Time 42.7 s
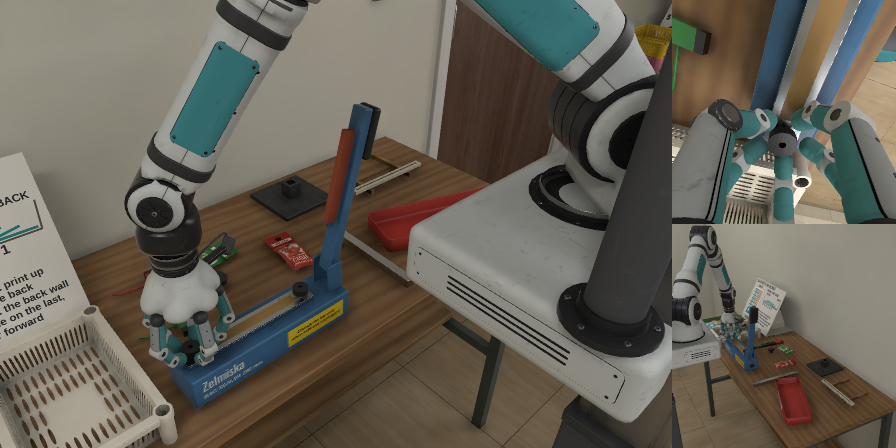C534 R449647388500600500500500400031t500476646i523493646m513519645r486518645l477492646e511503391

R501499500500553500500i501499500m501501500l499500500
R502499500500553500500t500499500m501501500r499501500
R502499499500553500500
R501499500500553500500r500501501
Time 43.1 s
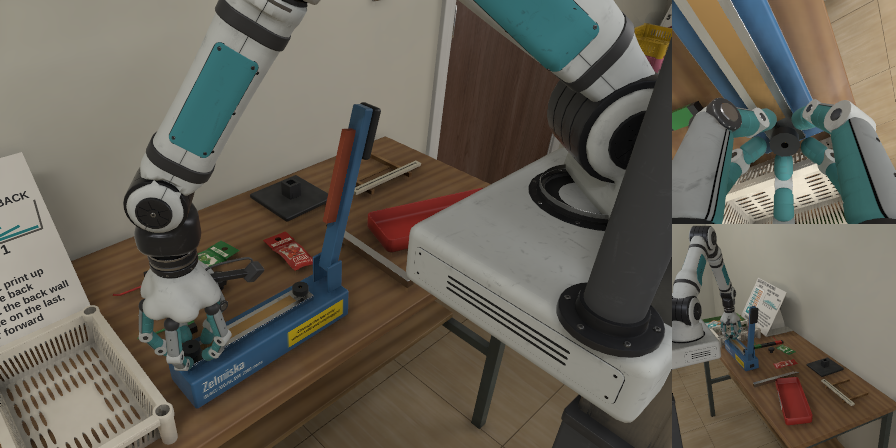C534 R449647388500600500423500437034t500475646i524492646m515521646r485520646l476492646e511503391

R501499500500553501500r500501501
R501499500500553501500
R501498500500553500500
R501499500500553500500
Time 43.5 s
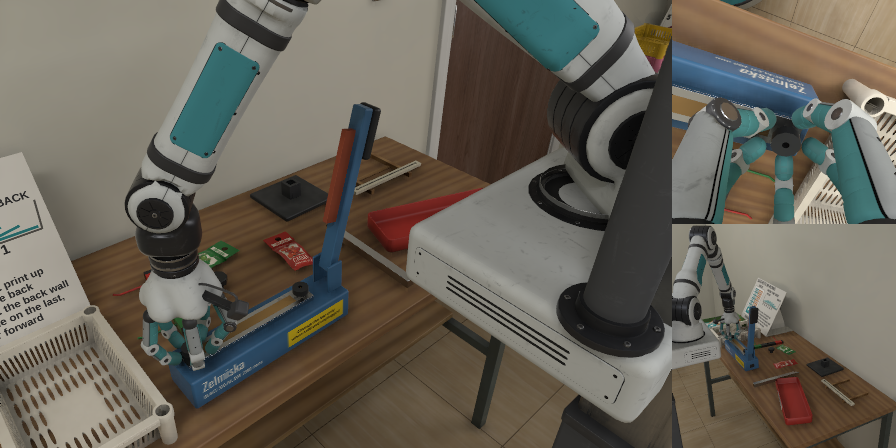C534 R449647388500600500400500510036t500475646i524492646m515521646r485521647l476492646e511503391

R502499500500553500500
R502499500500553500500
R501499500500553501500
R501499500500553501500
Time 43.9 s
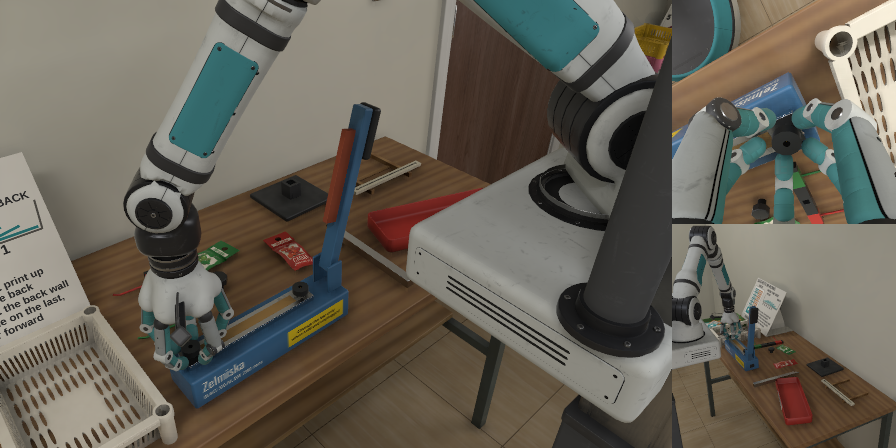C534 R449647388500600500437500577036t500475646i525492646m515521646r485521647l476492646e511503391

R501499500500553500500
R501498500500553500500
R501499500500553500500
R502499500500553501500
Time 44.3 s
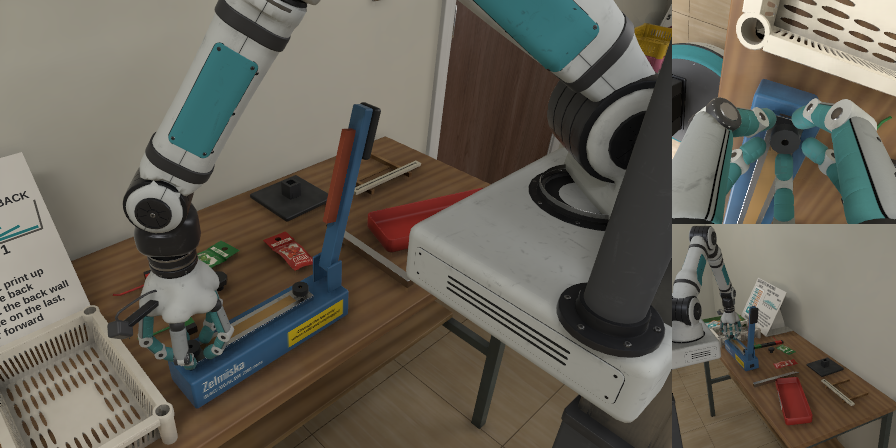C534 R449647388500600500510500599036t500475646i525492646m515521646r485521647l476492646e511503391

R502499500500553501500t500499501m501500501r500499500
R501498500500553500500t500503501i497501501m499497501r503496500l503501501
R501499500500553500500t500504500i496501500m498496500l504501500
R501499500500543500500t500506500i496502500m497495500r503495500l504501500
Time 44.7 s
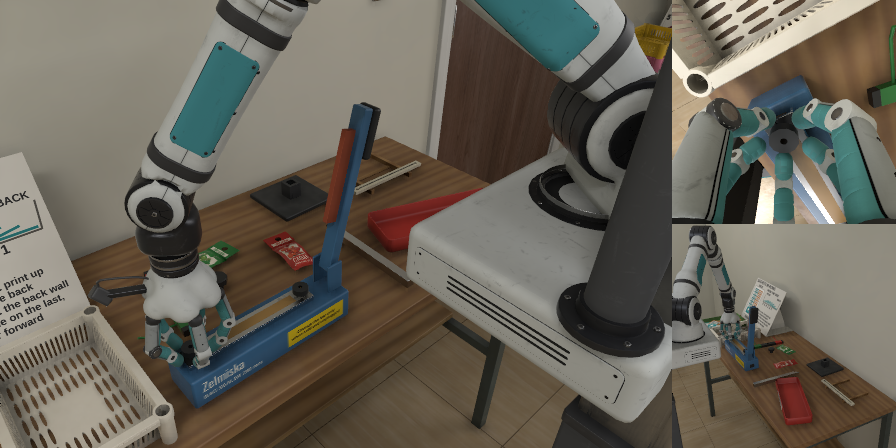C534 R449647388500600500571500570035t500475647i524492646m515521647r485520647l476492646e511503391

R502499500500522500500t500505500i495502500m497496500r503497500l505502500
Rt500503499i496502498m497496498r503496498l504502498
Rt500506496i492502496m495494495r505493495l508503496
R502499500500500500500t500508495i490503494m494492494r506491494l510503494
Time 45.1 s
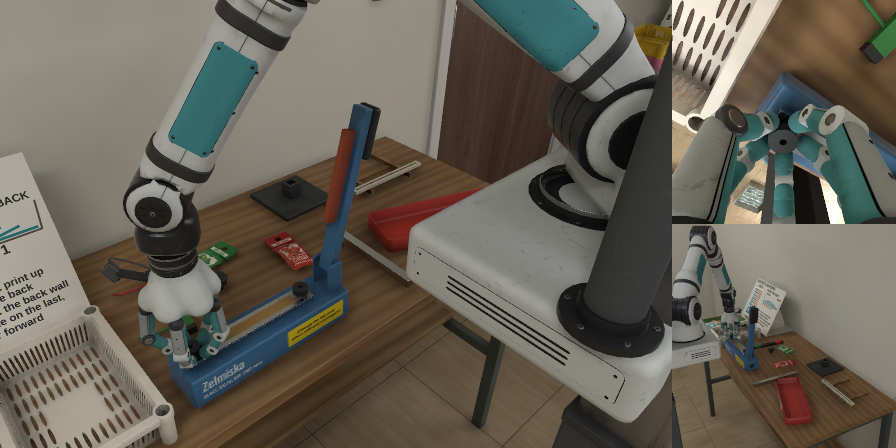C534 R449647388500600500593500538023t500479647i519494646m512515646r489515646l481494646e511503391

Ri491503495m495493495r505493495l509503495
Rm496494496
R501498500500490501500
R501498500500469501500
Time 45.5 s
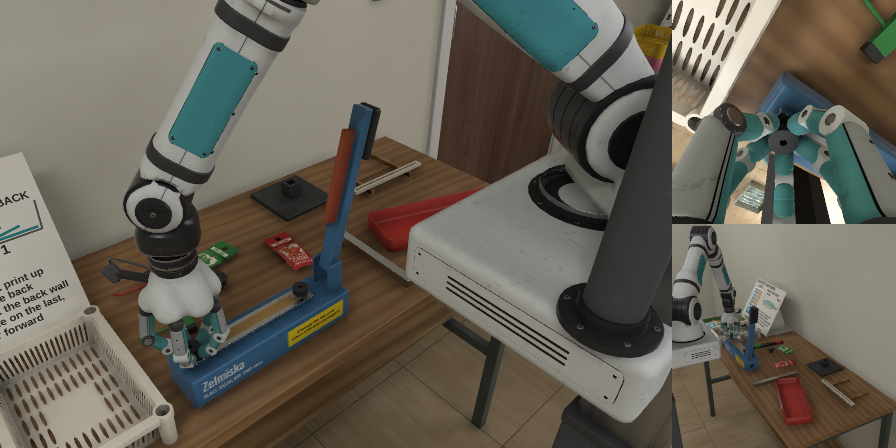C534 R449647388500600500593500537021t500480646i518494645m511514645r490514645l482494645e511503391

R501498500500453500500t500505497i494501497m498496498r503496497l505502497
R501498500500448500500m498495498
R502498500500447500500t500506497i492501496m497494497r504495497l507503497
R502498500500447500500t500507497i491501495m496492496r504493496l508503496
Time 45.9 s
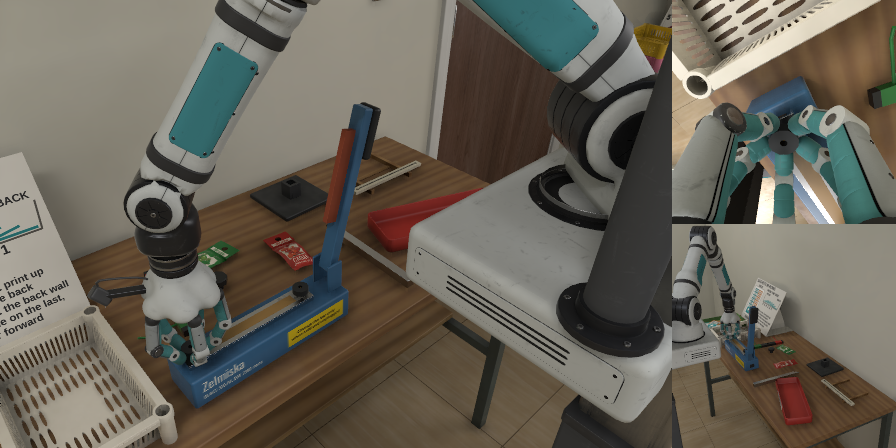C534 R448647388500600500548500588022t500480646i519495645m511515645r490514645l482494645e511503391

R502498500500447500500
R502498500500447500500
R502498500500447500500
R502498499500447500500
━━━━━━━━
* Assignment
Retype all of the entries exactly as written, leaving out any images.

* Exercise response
Time 42.7 s
C534 R449647388500600500500500400031t500476646i523493646m513519645r486518645l477492646e511503391

R501499500500553500500i501499500m501501500l499500500
R502499500500553500500t500499500m501501500r499501500
R502499499500553500500
R501499500500553500500r500501501
Time 43.1 s
C534 R449647388500600500423500437034t500475646i524492646m515521646r485520646l476492646e511503391

R501499500500553501500r500501501
R501499500500553501500
R501498500500553500500
R501499500500553500500
Time 43.5 s
C534 R449647388500600500400500510036t500475646i524492646m515521646r485521647l476492646e511503391

R502499500500553500500
R502499500500553500500
R501499500500553501500
R501499500500553501500
Time 43.9 s
C534 R449647388500600500437500577036t500475646i525492646m515521646r485521647l476492646e511503391

R501499500500553500500
R501498500500553500500
R501499500500553500500
R502499500500553501500
Time 44.3 s
C534 R449647388500600500510500599036t500475646i525492646m515521646r485521647l476492646e511503391

R502499500500553501500t500499501m501500501r500499500
R501498500500553500500t500503501i497501501m499497501r503496500l503501501
R501499500500553500500t500504500i496501500m498496500l504501500
R501499500500543500500t500506500i496502500m497495500r503495500l504501500
Time 44.7 s
C534 R449647388500600500571500570035t500475647i524492646m515521647r485520647l476492646e511503391

R502499500500522500500t500505500i495502500m497496500r503497500l505502500
Rt500503499i496502498m497496498r503496498l504502498
Rt500506496i492502496m495494495r505493495l508503496
R502499500500500500500t500508495i490503494m494492494r506491494l510503494
Time 45.1 s
C534 R449647388500600500593500538023t500479647i519494646m512515646r489515646l481494646e511503391

Ri491503495m495493495r505493495l509503495
Rm496494496
R501498500500490501500
R501498500500469501500
Time 45.5 s
C534 R449647388500600500593500537021t500480646i518494645m511514645r490514645l482494645e511503391

R501498500500453500500t500505497i494501497m498496498r503496497l505502497
R501498500500448500500m498495498
R502498500500447500500t500506497i492501496m497494497r504495497l507503497
R502498500500447500500t500507497i491501495m496492496r504493496l508503496
Time 45.9 s
C534 R448647388500600500548500588022t500480646i519495645m511515645r490514645l482494645e511503391

R502498500500447500500
R502498500500447500500
R502498500500447500500
R502498499500447500500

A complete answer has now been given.